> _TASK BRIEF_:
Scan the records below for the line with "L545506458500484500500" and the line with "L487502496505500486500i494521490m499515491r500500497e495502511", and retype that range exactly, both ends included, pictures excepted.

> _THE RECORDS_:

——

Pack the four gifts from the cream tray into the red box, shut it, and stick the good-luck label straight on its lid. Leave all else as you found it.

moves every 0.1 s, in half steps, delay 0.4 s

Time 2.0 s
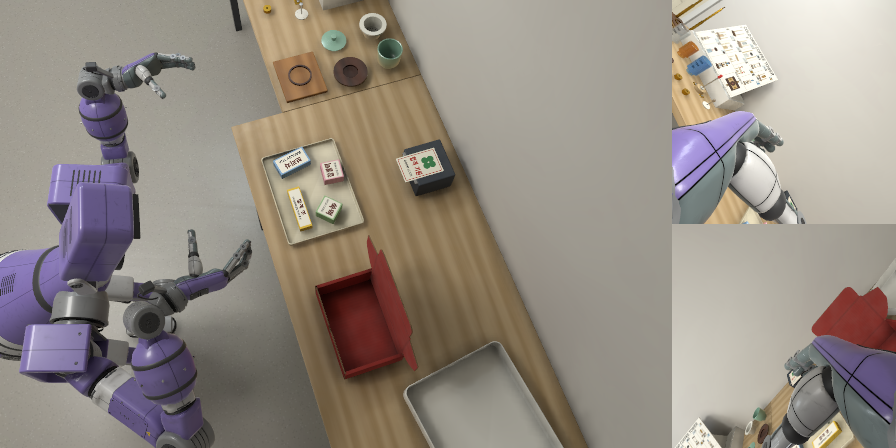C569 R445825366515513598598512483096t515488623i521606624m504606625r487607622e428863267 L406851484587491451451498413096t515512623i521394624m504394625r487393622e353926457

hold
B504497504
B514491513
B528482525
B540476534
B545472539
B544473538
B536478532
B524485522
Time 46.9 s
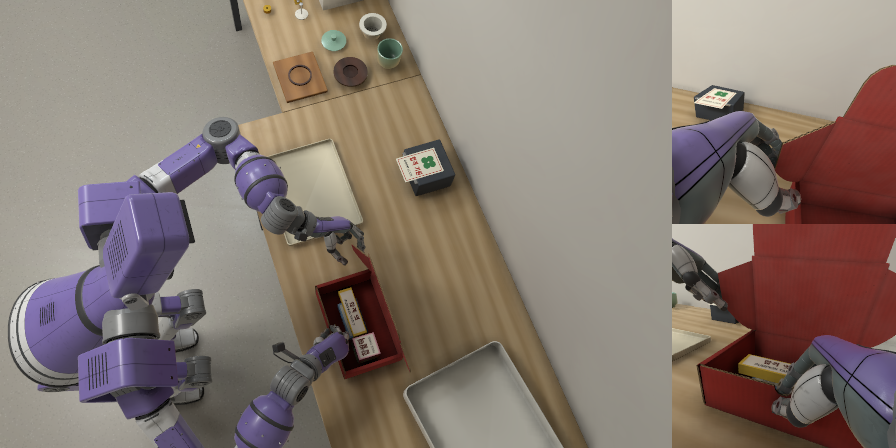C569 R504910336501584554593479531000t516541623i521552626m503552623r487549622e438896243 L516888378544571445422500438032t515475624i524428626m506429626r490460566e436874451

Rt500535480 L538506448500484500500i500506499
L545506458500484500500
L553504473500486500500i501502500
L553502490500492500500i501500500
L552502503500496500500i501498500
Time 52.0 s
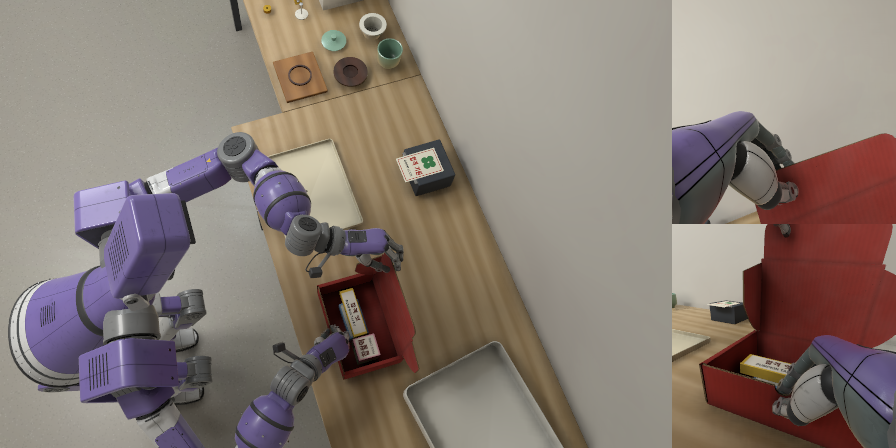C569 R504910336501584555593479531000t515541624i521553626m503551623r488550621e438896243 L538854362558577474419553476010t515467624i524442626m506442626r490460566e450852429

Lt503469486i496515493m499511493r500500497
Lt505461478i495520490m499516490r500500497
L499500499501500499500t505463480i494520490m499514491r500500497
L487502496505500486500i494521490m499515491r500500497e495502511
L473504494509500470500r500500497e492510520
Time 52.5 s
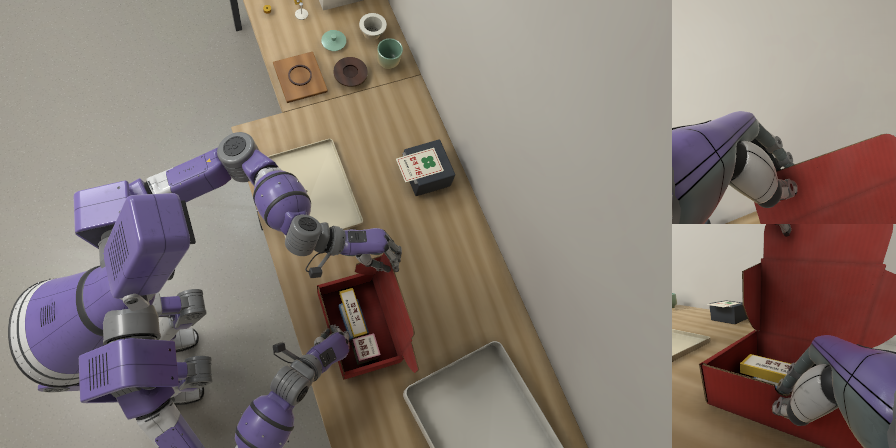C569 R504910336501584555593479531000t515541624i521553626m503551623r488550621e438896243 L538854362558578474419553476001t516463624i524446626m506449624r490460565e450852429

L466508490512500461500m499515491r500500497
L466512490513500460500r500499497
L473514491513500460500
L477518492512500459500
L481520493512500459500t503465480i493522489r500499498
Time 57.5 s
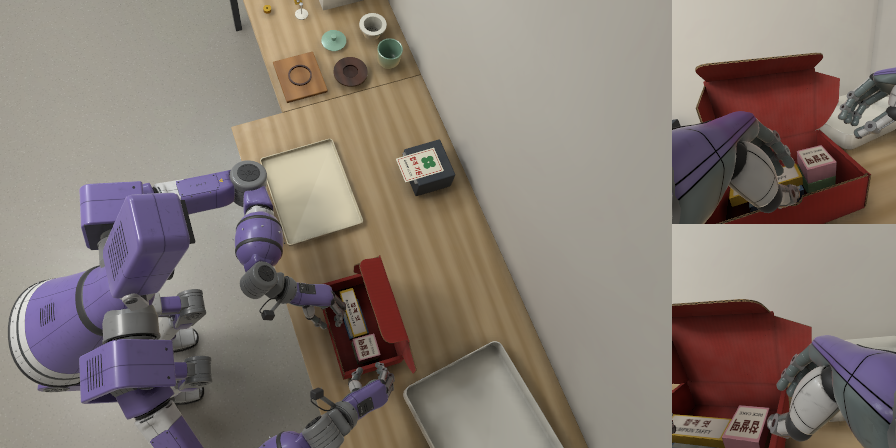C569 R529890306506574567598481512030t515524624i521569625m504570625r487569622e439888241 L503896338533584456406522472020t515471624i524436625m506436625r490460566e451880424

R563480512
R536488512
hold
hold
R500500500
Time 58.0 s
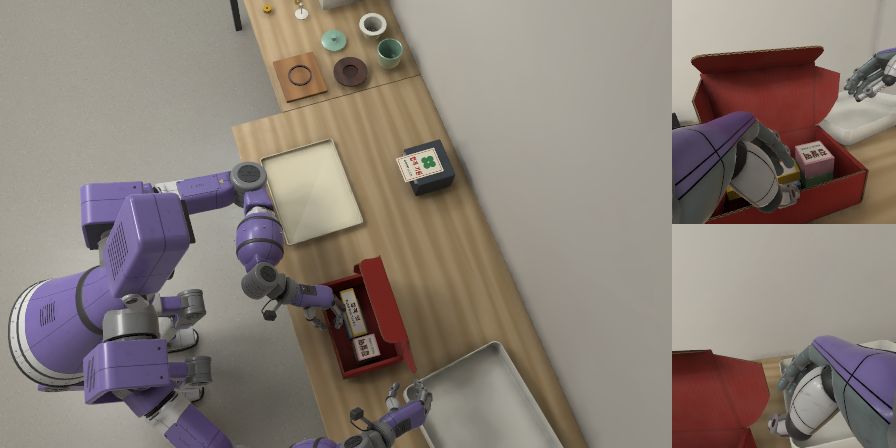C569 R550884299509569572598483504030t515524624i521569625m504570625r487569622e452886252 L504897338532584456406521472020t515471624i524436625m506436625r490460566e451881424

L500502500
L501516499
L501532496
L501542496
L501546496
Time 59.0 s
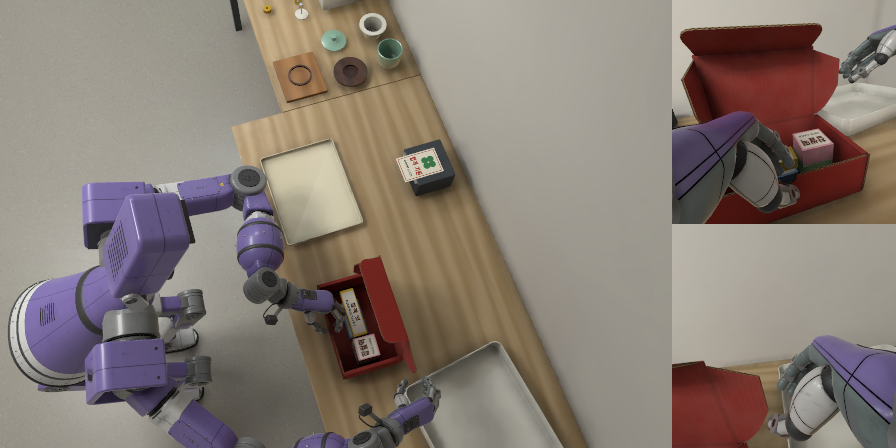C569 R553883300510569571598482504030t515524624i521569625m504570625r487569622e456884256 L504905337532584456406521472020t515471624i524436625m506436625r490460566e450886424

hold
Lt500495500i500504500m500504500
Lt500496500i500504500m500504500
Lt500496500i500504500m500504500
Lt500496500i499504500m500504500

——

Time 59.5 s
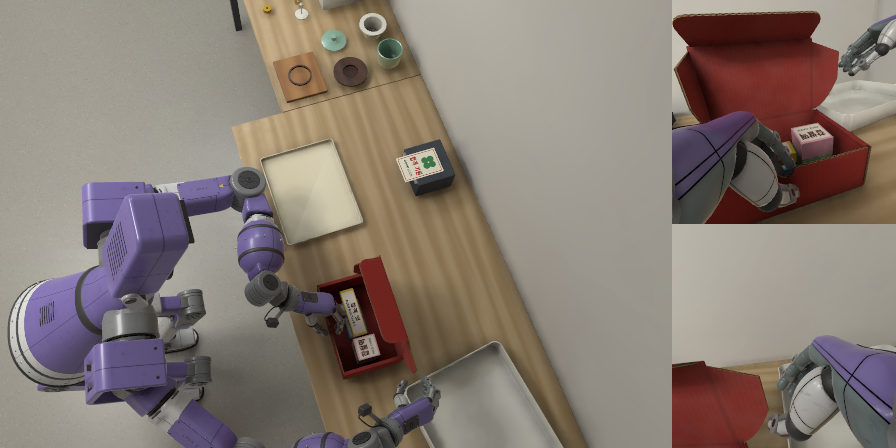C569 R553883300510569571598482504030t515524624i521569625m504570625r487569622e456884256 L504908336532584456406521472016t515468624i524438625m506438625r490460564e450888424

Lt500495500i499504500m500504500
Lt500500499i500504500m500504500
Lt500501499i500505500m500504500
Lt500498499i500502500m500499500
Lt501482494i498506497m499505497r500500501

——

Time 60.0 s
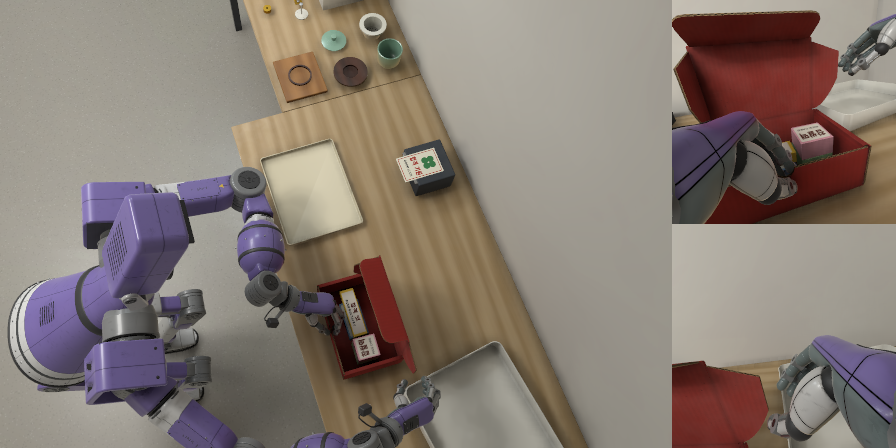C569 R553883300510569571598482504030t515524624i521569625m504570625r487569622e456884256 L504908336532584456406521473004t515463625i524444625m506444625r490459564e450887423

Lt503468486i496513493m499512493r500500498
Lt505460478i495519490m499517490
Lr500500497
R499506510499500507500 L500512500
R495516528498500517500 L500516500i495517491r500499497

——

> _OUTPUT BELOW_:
L545506458500484500500
L553504473500486500500i501502500
L553502490500492500500i501500500
L552502503500496500500i501498500
Time 52.0 s
C569 R504910336501584555593479531000t515541624i521553626m503551623r488550621e438896243 L538854362558577474419553476010t515467624i524442626m506442626r490460566e450852429

Lt503469486i496515493m499511493r500500497
Lt505461478i495520490m499516490r500500497
L499500499501500499500t505463480i494520490m499514491r500500497
L487502496505500486500i494521490m499515491r500500497e495502511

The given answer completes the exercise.